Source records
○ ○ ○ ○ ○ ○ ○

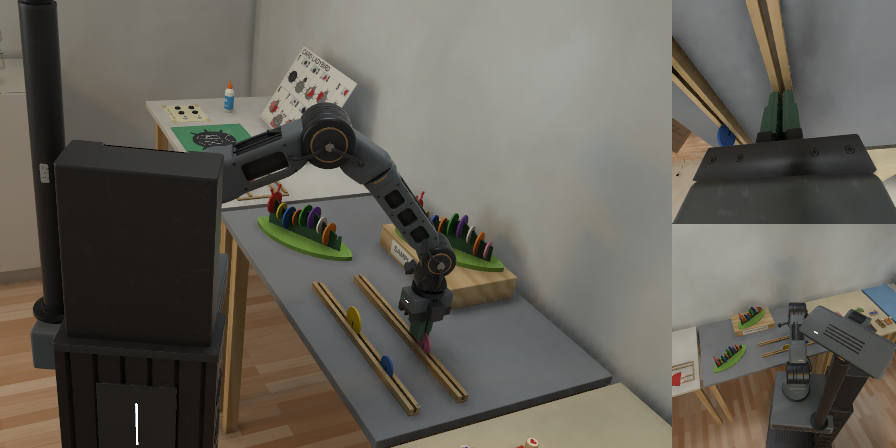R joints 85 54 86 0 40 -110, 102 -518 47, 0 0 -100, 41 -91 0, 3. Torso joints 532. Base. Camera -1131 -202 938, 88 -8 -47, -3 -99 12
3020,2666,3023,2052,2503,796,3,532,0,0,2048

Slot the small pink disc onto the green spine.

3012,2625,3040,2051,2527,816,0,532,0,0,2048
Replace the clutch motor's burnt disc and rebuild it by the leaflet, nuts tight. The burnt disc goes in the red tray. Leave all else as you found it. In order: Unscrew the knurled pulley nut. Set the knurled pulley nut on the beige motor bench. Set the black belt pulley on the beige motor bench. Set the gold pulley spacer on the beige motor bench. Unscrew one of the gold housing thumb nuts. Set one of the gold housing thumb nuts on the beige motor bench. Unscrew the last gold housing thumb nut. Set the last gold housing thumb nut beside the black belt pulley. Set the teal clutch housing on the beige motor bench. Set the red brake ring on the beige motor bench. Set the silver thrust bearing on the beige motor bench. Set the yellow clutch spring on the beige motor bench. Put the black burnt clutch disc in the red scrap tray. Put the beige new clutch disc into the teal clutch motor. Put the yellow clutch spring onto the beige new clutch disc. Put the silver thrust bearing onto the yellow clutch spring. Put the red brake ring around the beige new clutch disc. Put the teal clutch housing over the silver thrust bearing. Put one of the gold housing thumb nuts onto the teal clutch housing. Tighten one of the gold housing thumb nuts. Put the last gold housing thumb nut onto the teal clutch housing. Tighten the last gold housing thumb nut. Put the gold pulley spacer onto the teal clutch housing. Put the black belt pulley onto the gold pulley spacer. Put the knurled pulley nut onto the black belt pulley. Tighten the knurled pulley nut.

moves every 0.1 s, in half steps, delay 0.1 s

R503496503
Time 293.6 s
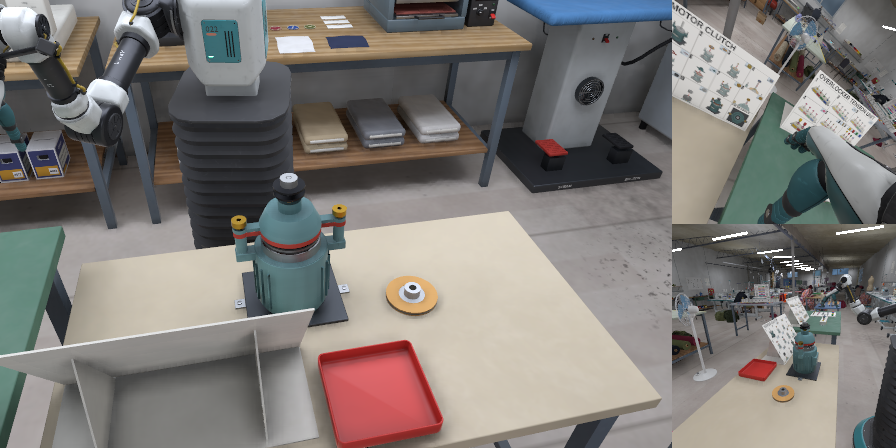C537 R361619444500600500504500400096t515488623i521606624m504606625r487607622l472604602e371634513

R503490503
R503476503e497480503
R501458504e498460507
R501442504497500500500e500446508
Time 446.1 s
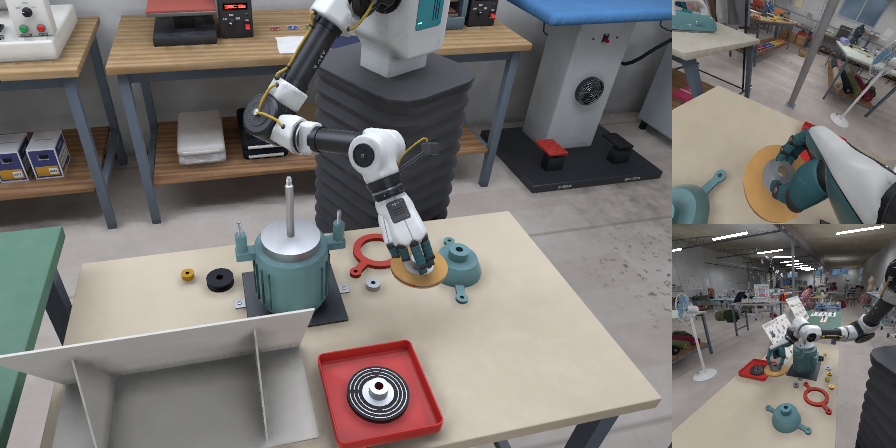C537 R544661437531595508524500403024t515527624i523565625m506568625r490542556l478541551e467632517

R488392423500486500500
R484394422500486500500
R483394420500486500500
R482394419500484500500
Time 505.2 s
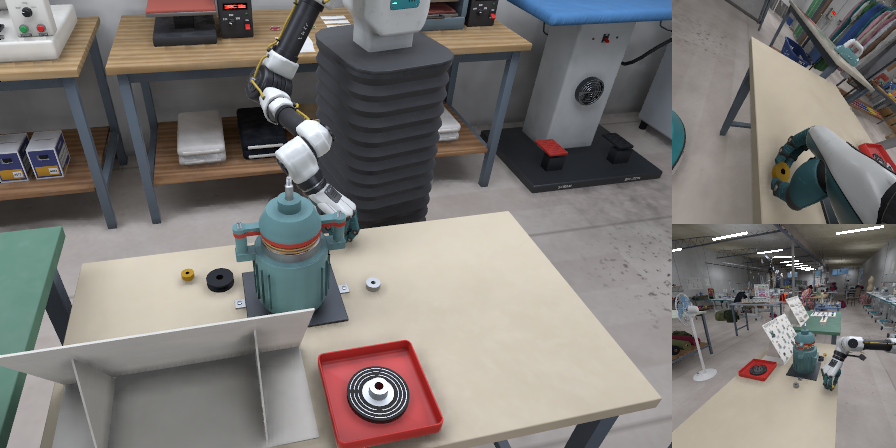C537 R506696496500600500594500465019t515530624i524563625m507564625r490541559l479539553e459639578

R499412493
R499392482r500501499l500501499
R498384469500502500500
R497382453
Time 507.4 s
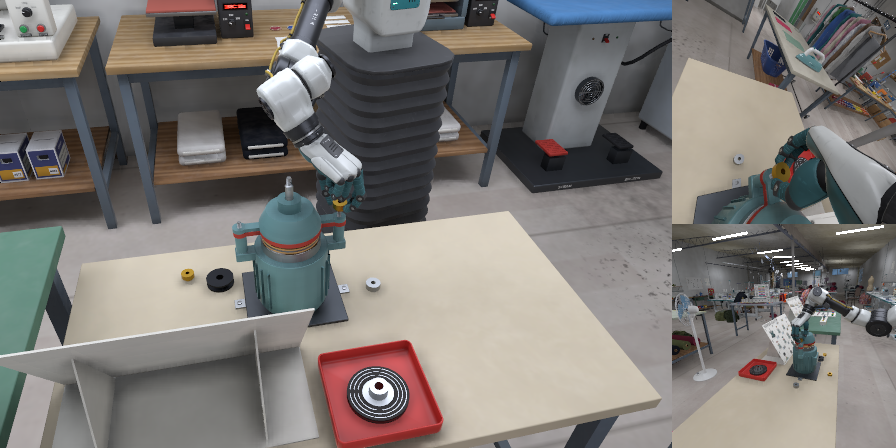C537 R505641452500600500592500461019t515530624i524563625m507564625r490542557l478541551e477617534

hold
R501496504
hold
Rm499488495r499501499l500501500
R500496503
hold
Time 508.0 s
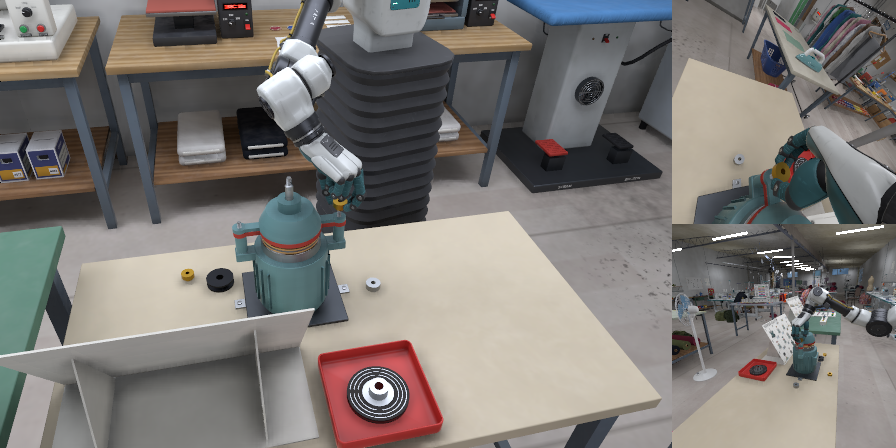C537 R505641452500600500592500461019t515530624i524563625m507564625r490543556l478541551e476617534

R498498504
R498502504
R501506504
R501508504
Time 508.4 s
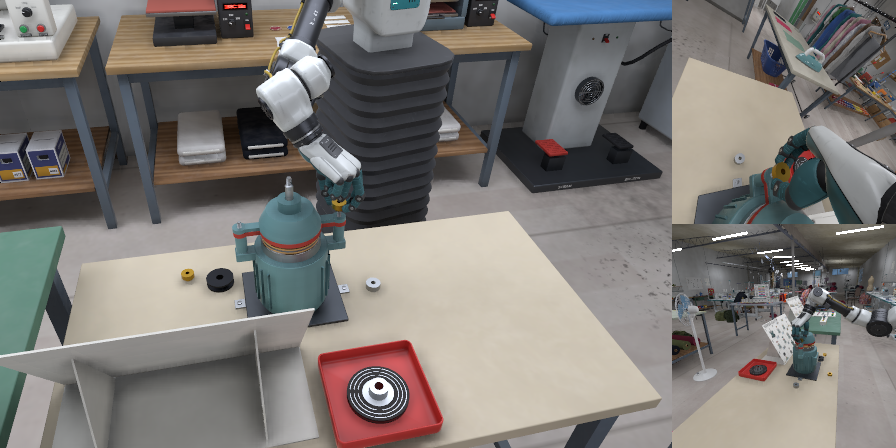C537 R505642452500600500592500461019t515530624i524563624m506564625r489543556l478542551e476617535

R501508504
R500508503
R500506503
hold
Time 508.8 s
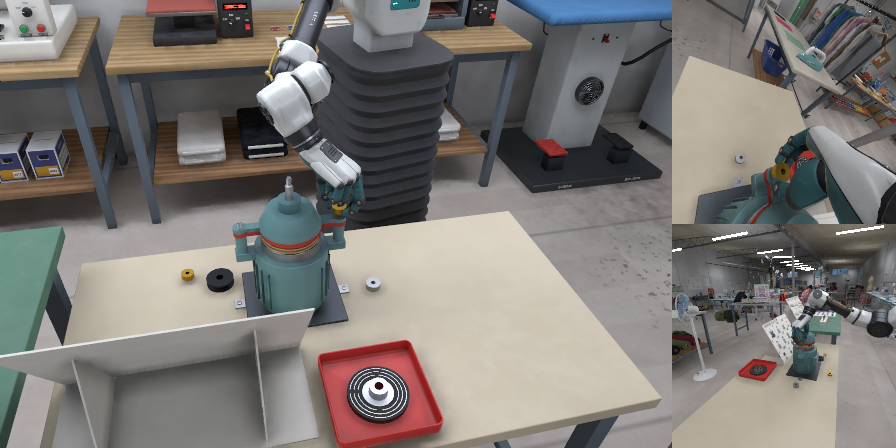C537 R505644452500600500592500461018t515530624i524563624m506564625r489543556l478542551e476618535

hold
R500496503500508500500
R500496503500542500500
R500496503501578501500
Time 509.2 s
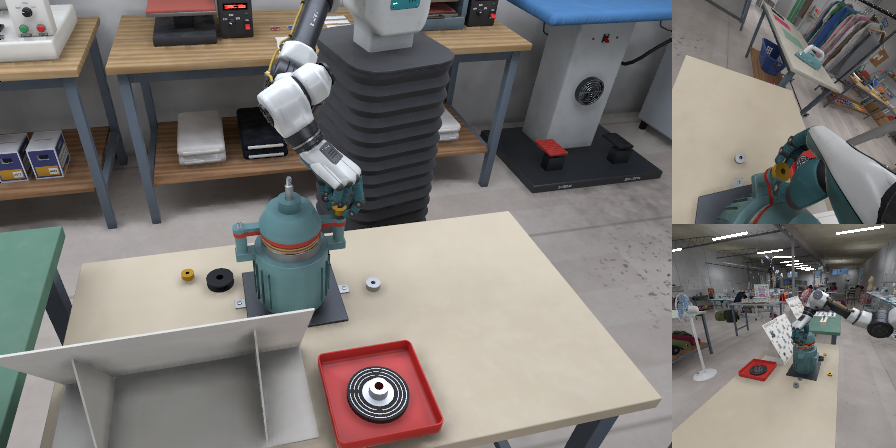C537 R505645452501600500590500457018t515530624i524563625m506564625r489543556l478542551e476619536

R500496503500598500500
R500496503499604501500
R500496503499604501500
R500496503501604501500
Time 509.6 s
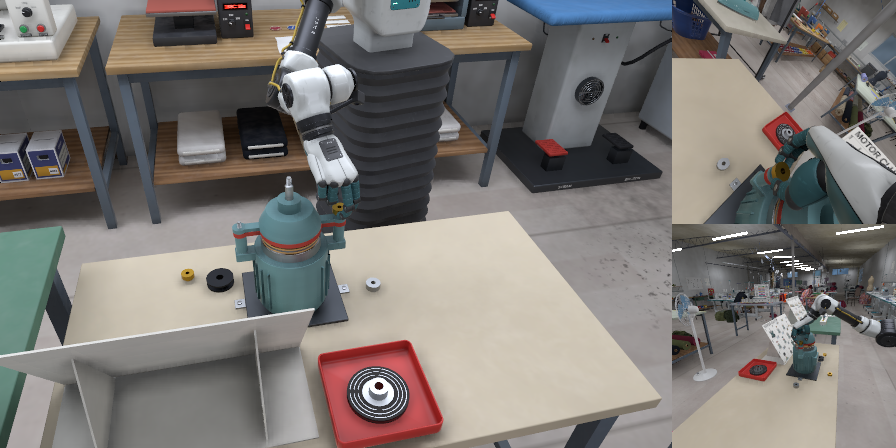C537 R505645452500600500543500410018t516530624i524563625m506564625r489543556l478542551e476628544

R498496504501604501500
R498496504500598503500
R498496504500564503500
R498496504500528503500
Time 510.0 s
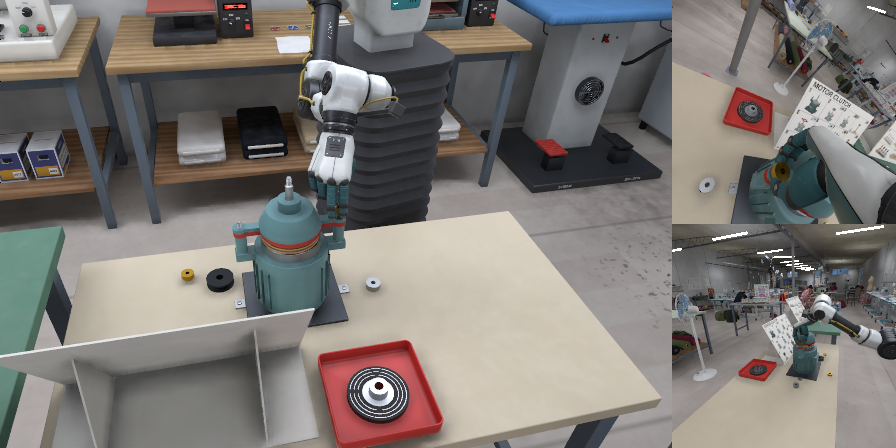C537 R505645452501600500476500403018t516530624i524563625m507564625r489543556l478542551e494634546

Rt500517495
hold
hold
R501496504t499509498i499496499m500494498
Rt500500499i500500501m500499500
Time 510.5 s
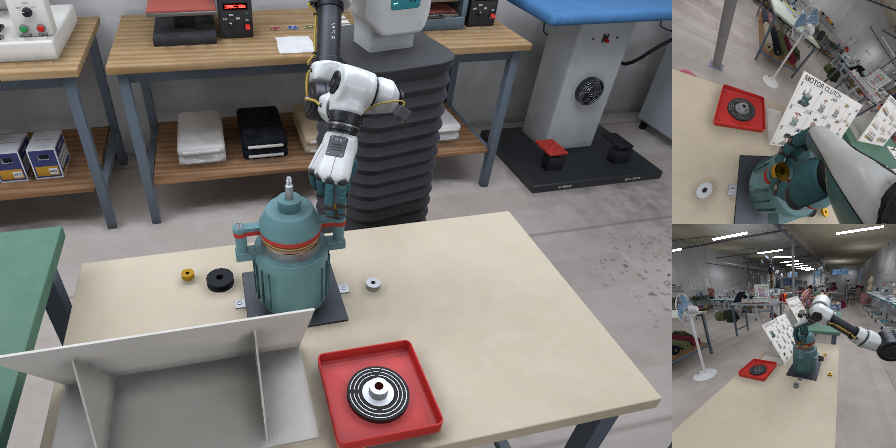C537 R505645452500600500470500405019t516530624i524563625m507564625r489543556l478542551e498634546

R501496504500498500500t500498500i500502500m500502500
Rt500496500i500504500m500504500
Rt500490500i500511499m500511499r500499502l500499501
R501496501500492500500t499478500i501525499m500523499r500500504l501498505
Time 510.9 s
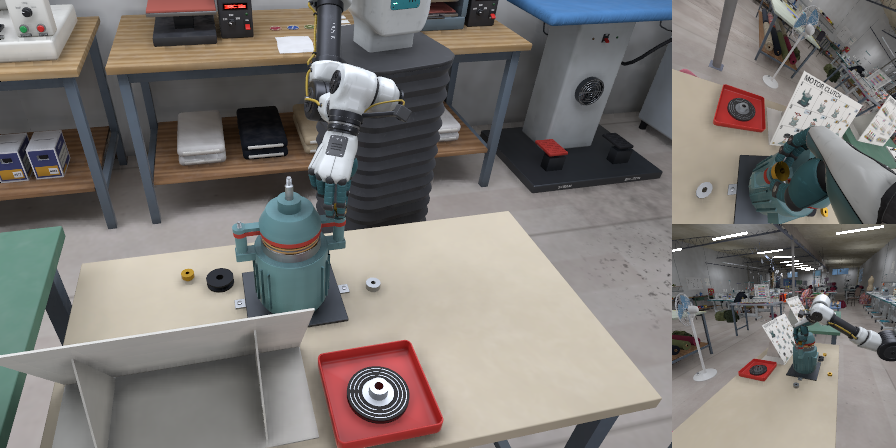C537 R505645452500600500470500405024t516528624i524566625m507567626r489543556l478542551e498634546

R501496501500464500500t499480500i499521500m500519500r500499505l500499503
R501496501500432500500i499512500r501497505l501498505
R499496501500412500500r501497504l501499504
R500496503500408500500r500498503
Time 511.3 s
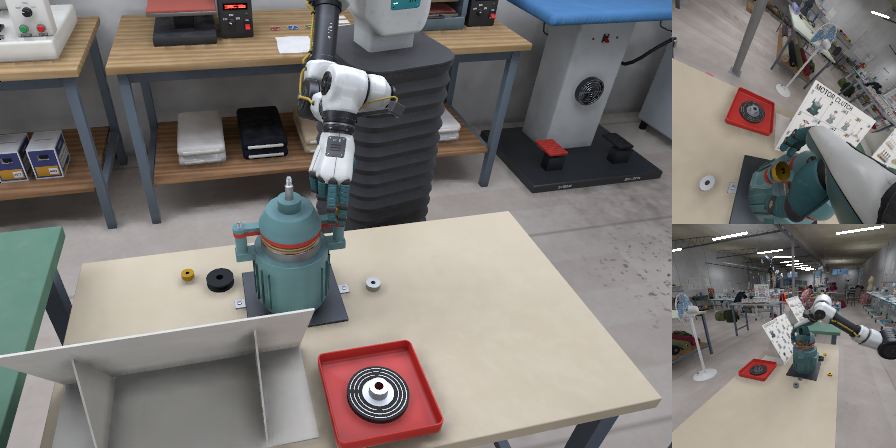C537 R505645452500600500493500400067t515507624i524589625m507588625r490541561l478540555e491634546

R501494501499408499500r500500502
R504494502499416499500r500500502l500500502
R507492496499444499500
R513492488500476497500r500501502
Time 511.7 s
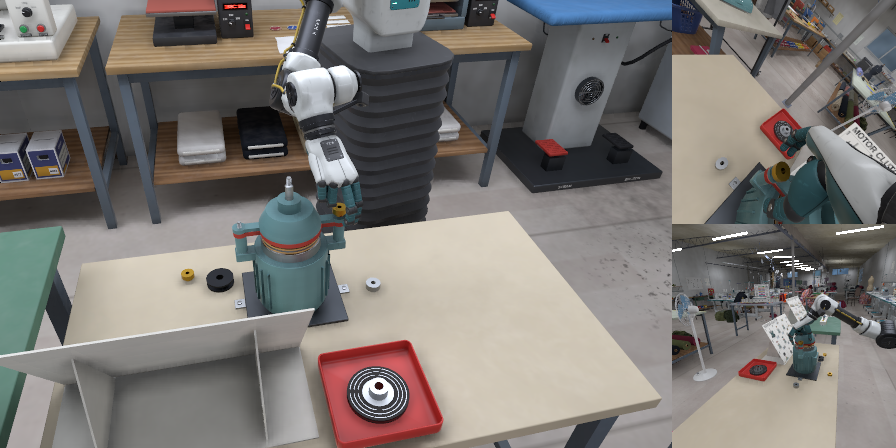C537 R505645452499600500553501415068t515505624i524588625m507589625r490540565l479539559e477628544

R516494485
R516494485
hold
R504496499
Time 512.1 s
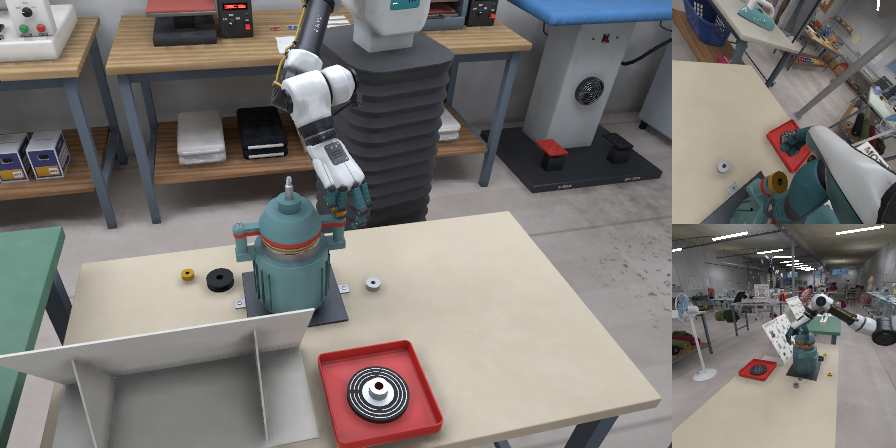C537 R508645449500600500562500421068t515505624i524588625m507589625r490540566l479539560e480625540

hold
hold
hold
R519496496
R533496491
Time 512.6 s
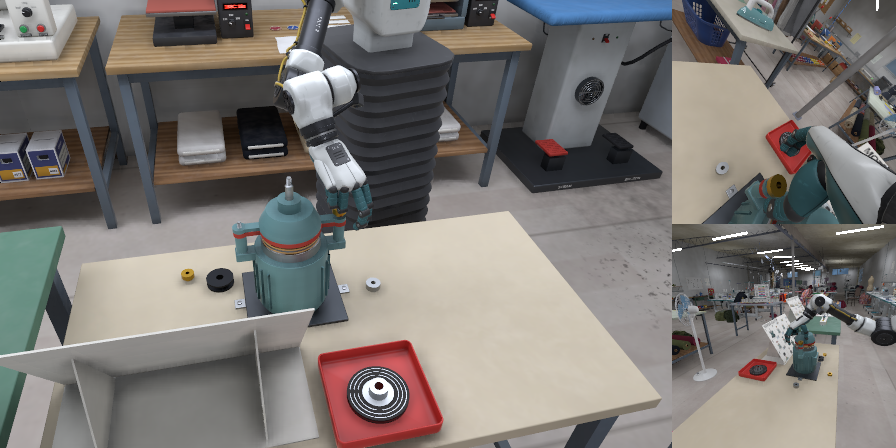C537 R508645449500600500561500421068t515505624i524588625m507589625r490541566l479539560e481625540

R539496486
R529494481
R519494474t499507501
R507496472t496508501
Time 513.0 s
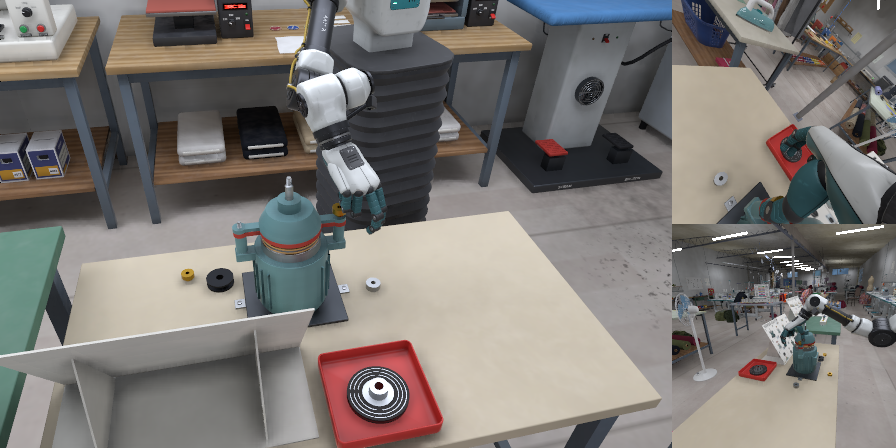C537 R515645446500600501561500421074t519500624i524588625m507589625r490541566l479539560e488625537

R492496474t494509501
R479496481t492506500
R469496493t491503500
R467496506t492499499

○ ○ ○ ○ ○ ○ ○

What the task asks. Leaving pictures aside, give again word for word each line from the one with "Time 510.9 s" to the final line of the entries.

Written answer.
Time 510.9 s
C537 R505645452500600500470500405024t516528624i524566625m507567626r489543556l478542551e498634546

R501496501500464500500t499480500i499521500m500519500r500499505l500499503
R501496501500432500500i499512500r501497505l501498505
R499496501500412500500r501497504l501499504
R500496503500408500500r500498503
Time 511.3 s
C537 R505645452500600500493500400067t515507624i524589625m507588625r490541561l478540555e491634546

R501494501499408499500r500500502
R504494502499416499500r500500502l500500502
R507492496499444499500
R513492488500476497500r500501502
Time 511.7 s
C537 R505645452499600500553501415068t515505624i524588625m507589625r490540565l479539559e477628544

R516494485
R516494485
hold
R504496499
Time 512.1 s
C537 R508645449500600500562500421068t515505624i524588625m507589625r490540566l479539560e480625540

hold
hold
hold
R519496496
R533496491
Time 512.6 s
C537 R508645449500600500561500421068t515505624i524588625m507589625r490541566l479539560e481625540

R539496486
R529494481
R519494474t499507501
R507496472t496508501
Time 513.0 s
C537 R515645446500600501561500421074t519500624i524588625m507589625r490541566l479539560e488625537

R492496474t494509501
R479496481t492506500
R469496493t491503500
R467496506t492499499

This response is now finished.